Керстен пристально глядел на больного холодным, блестящим, как сталь, взглядом. Его лицо оставалось спокойным, незаметно делаясь темнее и даже старее. Он медленно поднял руку, глаза рейхсфюрера закрылись, в то же мгновение он откинул голову на подушку и заснул крепким спокойным сном. Ещё несколько минут Керстен держал руку над головой рейсхфюрера, и  черты больного принимали всё более и более спокойное, какое-то даже блаженное выражение. Вот слабая улыбка мелькнула в усах и бледные щёки покрылись румянцем. Рейхсфюрер сделал во сне движение и положил руку себе на сердце. Он прошептал что-то, но что – разобрать было невозможно.
Этот могущественный страшный человек обладал очень колеблющейся натурой. В нём жил механичный, беспощадный дух Робеспьера. Дух убийцы всех своих соратников сочетался с трагической фигурой Валенштейна. Раздвоение в его существе доходила до самых основ.

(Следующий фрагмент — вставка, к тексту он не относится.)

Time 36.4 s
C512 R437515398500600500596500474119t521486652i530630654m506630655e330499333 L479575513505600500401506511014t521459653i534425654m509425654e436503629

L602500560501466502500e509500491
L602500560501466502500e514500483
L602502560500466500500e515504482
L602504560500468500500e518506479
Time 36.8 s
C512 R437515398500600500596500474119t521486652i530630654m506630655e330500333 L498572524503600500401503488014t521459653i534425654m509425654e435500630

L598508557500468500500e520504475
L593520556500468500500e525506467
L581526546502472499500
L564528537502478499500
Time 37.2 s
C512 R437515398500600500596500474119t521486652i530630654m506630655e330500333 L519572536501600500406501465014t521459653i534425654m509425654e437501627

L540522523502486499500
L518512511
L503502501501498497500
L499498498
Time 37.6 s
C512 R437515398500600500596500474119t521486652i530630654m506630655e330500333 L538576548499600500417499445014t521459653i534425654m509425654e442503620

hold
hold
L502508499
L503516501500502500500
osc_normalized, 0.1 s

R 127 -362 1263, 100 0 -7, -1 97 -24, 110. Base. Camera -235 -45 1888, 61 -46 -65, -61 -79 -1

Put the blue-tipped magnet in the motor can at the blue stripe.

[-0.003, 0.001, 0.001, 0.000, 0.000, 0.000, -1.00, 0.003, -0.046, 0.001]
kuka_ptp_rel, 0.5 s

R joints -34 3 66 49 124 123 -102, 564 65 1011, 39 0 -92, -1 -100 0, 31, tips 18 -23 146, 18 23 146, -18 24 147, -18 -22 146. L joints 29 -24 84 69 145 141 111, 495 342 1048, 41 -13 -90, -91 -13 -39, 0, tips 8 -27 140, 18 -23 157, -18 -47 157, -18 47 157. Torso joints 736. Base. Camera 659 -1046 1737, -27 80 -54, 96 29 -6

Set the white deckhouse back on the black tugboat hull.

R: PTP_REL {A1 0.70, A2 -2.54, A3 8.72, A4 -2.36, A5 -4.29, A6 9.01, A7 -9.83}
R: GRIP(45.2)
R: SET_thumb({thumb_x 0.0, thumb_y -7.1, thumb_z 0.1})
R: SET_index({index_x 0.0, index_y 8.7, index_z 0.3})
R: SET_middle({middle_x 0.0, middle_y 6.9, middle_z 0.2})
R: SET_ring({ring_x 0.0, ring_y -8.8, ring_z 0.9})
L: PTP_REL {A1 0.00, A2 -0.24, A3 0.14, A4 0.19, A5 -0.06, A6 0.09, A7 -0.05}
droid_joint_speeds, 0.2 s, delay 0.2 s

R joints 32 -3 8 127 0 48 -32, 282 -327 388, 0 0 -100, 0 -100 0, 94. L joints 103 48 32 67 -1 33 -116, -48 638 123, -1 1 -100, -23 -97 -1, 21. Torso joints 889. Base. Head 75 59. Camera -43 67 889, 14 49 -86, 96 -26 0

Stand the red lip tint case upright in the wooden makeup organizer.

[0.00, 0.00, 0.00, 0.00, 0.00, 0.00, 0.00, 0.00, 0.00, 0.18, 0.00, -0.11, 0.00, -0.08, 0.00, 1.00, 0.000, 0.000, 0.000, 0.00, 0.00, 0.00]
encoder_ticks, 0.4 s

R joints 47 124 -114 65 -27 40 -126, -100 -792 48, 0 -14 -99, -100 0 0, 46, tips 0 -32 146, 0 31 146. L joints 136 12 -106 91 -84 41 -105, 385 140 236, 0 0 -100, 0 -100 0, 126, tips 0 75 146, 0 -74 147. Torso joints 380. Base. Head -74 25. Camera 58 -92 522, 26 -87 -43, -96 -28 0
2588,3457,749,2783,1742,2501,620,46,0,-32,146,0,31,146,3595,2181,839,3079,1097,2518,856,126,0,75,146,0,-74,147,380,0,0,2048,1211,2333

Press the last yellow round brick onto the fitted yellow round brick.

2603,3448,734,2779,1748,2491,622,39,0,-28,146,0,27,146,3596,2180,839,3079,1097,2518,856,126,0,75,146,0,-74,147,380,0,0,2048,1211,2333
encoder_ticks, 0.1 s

В чём он был мягок по характеру, в том проповедовал твёрдость. Чуждые ему дела выполнял как автомат, если приказ исходил от  фюрера. Так же он относился и к физическому уничтожению людей. Даже жестокие его колики, как предполагал Керстен, не были связаны с его конституцией и переутомлением, но отражали эту душевную раздвоенность, сопровождавшую его всю жизнь.
Через  час целебного сна, Керстен поднял Гимлера, который выглядел отдохнувшим и жизнерадостным.
- Что ты теперь попытаешься выпросить у меня, дорогой мой Феликс? - лукаво взглянул он на доктора, - впрочем, пользуйся, я сейчас нахожусь в таком состоянии, что появись в моей комнате сам Великий инквизитор, тобишь  Папа Римский, и ты попросишь его казнить, я  непременно прикажу это сделать. И да умрёт тогда Католическая церковь.
- О, экселенц, не надо трогать его Святейшество, - усмехнулся Керстен, - я попрошу не много, всего лишь послабления режима в лагерях для этих недочеловеков - евреев и цыган.
- Это, действительно, не много, - удовлетворённо заметил рейхсфюрер и, зная, что до войны Керстен часто бывал в Гааге, рассмеялся, - а на чай, мой Феликс, я дарую тебе твоих любимых педичников - голландцев.
- О, Генрих, твое великодушие не знает границ, - улыбнулся Керстен.
В дверь комнаты громко постучали.
- Войдите, - вставая с кровати, властным голосом произнёс Гимлер. Дверь распахнулась и на пороге комнаты возник адъютант.
- Экселенц, звонок из Кенигсберга.
- Переключи, Пауль, сюда.
- Яволь, экселенц, уже сделано.
Рейхсфюрер небрежно взял телефонную трубку.
- Хайль, Эрих, -  коротко бросил он, - в чём дело? Запустили проект "Куклы старой Магды"? - Поздравляю. Не забудь, первым Черчиль. И главное, Эрих помни, как говорят эти английские свиньи, время - деньги. О всех мероприятиях держи меня в курсе. Хайль!
Положив трубку, рейхсфюрер задумался.
- Экселенц, нарушил молчание адъютант, - я ещё буду нужен Вам?
- Свободен, Пауль, - махнул рукой Гимлер,- дела, мой Феликс, важней здоровья. Людвиг как-то приглашал в Кенигсберг, полечиться - взглянул он на Керстена, да все нет времени заняться собой. У тебя еще есть ко мне просьбы?
- Да, экселенц, - замялся Керстен, - просьба личного плана.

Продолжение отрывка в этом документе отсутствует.